Nach dem Telefonat kam mir die Idee, dass wir dieses Gespräch in einer besonderen Räumlichkeit durchführen müssten. So schrieb ich den „Frankfurter Hof“, ein Hotel der „Steigenberger Hotel Group“, an. Ich bat schriftlich um eine ruhige und sehenswerte Räumlichkeit für das Interview. Es dauerte nur wenige Stunden, bis ich eine positive Rückantwort via E-Mail erhielt und ich dann ein Telefonat mit dem Manager für Marketing und Communication führte. Er bedankte sich für meine E-Mail und sagte mir eine entgeltfreie Räumlichkeit für den Tag und die Durchführung des Interviews zu. An dieser Stelle möchte ich meinen besonderen Dank dem Hotel sowie dem gesamten Team des „Frankfurter Hofs“ für die Unterstützung widmen.

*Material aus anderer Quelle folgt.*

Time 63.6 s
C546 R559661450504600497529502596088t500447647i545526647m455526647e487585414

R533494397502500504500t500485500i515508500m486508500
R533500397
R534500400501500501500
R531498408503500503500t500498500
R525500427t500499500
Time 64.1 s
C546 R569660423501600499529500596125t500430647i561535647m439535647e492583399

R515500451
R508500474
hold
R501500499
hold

Meine Zugfahrt führte mich in den frühen Morgenstunden von Hannover aus zum Frankfurter Hauptbahnhof. Dort angekommen stieg ich in ein Taxi um, mit dem ich auch Eva Szepesi von zuhause abholte. Anschließend fuhren wir gemeinsam in den „Frankfurter Hof“. Dort angekommen erhielten wir das „Lesezimmer“, welches sehr edel und gemütlich, mit großen und gut ausgestatteten Bücherregalen gestaltet und eingerichtet war.

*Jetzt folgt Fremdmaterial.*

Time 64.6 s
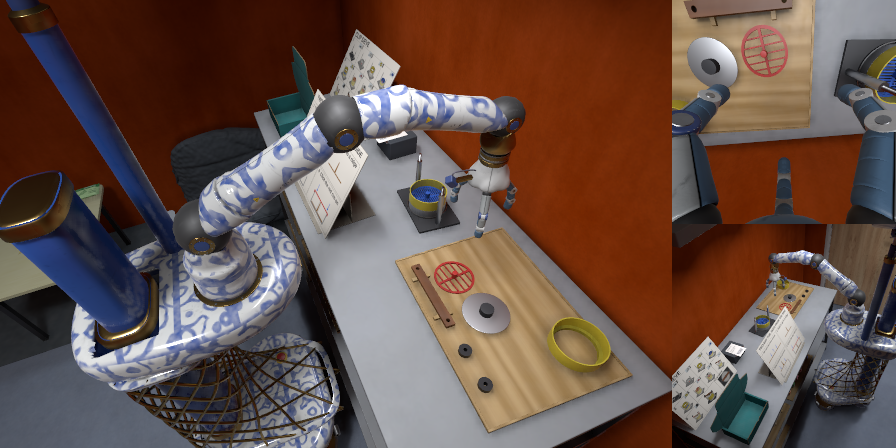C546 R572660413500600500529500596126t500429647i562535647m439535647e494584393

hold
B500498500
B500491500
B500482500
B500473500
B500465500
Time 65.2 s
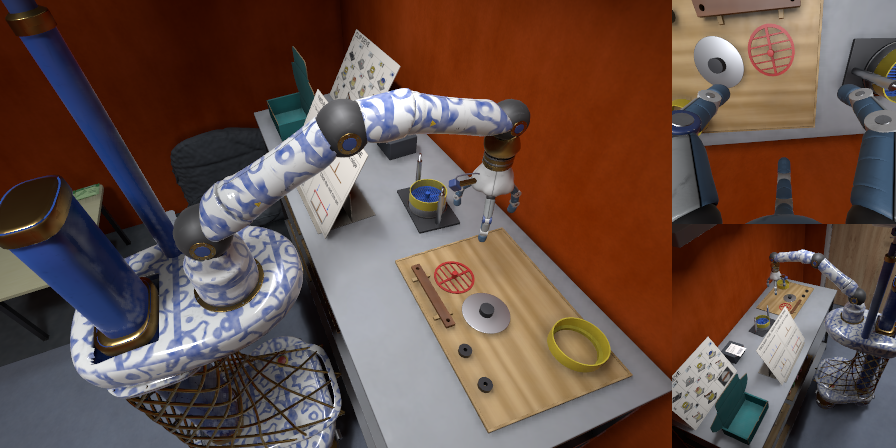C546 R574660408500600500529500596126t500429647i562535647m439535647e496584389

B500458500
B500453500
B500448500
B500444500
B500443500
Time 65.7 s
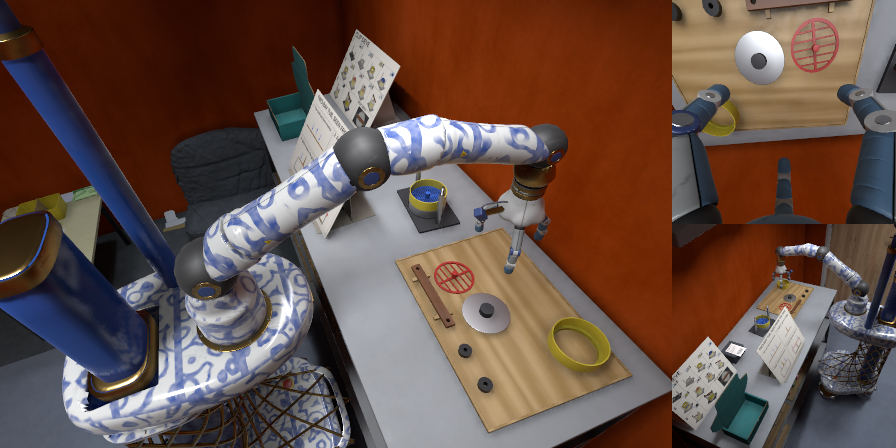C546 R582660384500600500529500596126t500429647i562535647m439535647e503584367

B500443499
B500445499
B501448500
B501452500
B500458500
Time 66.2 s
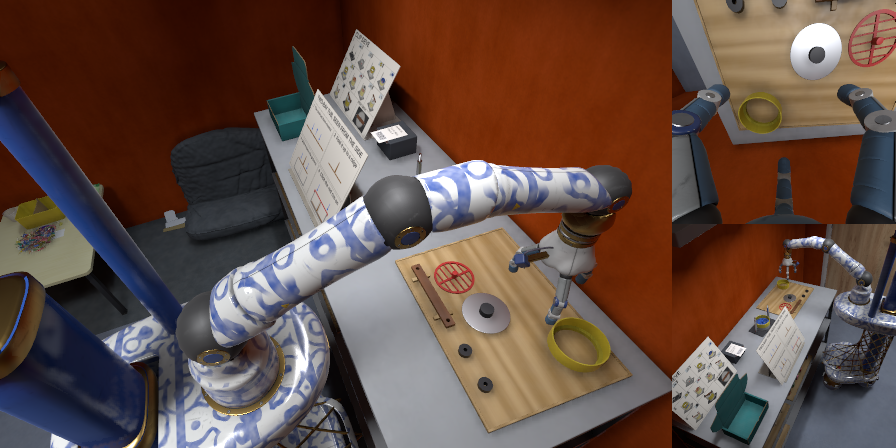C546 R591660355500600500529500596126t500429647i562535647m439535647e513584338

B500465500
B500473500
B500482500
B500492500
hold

Hochzeitsfoto von Karoly und Valeria Diamant
Eva Szepesi wurde am 29. September 1932 in der ungarischen Hauptstadt Budapest geboren. Sie wurde in eine jüdische Familie hineingeboren, die den jüdischen Glauben und das Brauchtum im Alltag sehr pflegte. Ihre Eltern waren Karoly (Vater) und Valeria (Mutter) Diamant. Sie lebten im Budapester Vorort Pesterzsebet. Heute ist dieser im Süden von Pest gelegene Vorort mit seinen rund 60.000 Einwohnern einer der 23 Bezirke, in die die ungarische Hauptstadt unterteilt ist. Anfangs bewohnte die Familie gemeinsam mit den Großeltern, der Tante und den beiden Cousinen einen Hof mit Hühnern und Kaninchen. Mit den Eltern lebte sie im vorderen Bereich des Hofes.

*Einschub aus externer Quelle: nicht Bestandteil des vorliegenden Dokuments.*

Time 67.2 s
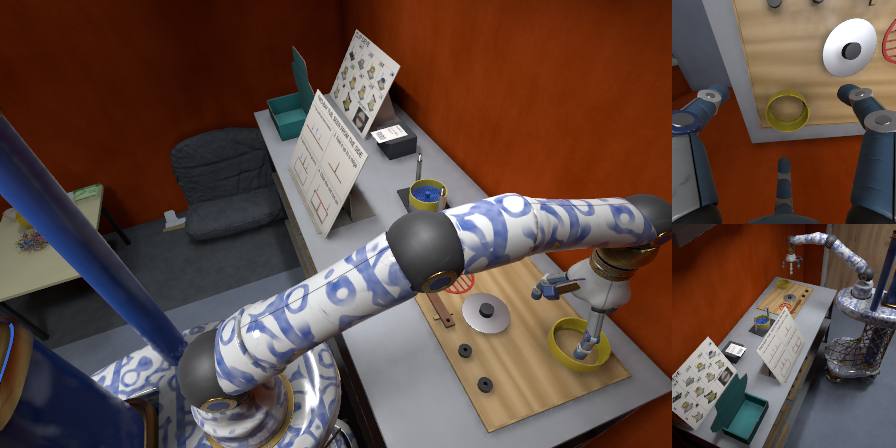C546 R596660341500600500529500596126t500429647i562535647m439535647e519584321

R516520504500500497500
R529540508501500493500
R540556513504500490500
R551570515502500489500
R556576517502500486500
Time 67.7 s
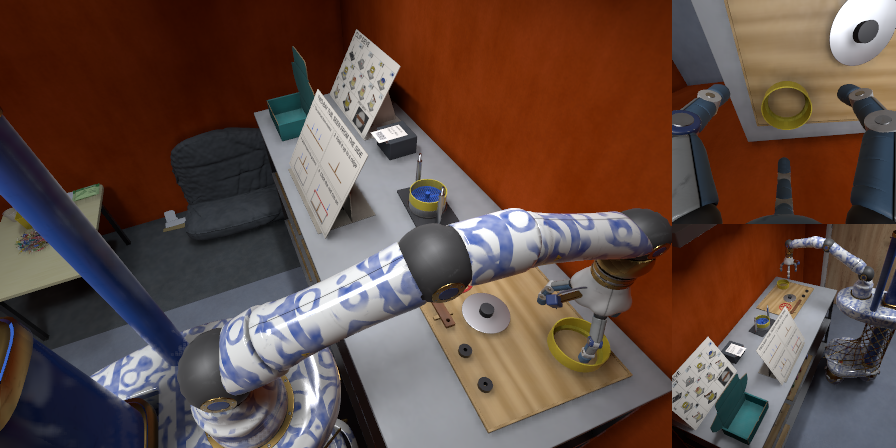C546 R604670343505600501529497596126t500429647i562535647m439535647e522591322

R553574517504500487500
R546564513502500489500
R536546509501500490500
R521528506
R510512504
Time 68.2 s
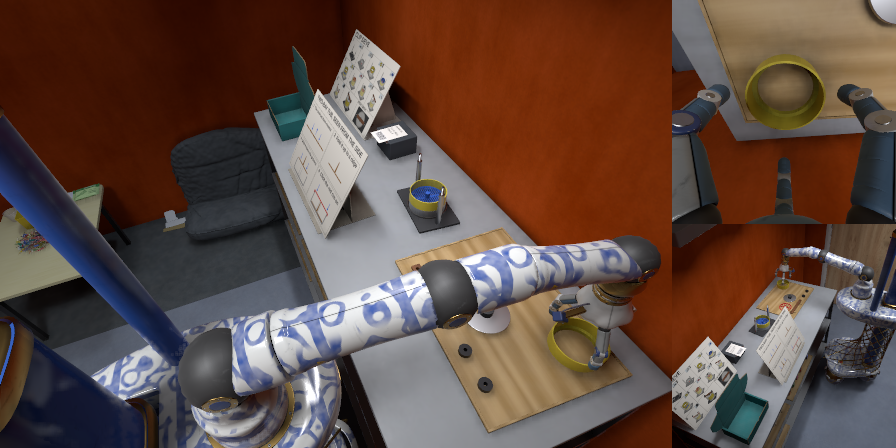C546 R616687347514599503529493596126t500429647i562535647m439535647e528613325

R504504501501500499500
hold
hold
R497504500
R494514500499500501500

In der Hauptstraße besaßen die Eltern ein Geschäft für Herrengarderobe. Eva erinnert sich daran, wie sie die anderen Ladenbesitzer in der Straße stets freundlich grüßten. Sie beschreibt ihre frühe Kindheit als glücklich, liebevoll und unbeschwert. Viele Freundschaften bestimmten ihren Alltag. Gemeinsam wurde mit anderen Kindern mit viel Freude und Spaß gespielt. Zum damaligen Zeitpunkt war es noch überhaupt nicht wichtig, ob die anderen Kinder den jüdischen oder christlichen Glauben hatten, so wurden auch Feste wie Chanukka gemeinsam gefeiert. Im Jahr 1936 kam der kleine Bruder Tamás auf die Welt und bereicherte fortan das Familienleben.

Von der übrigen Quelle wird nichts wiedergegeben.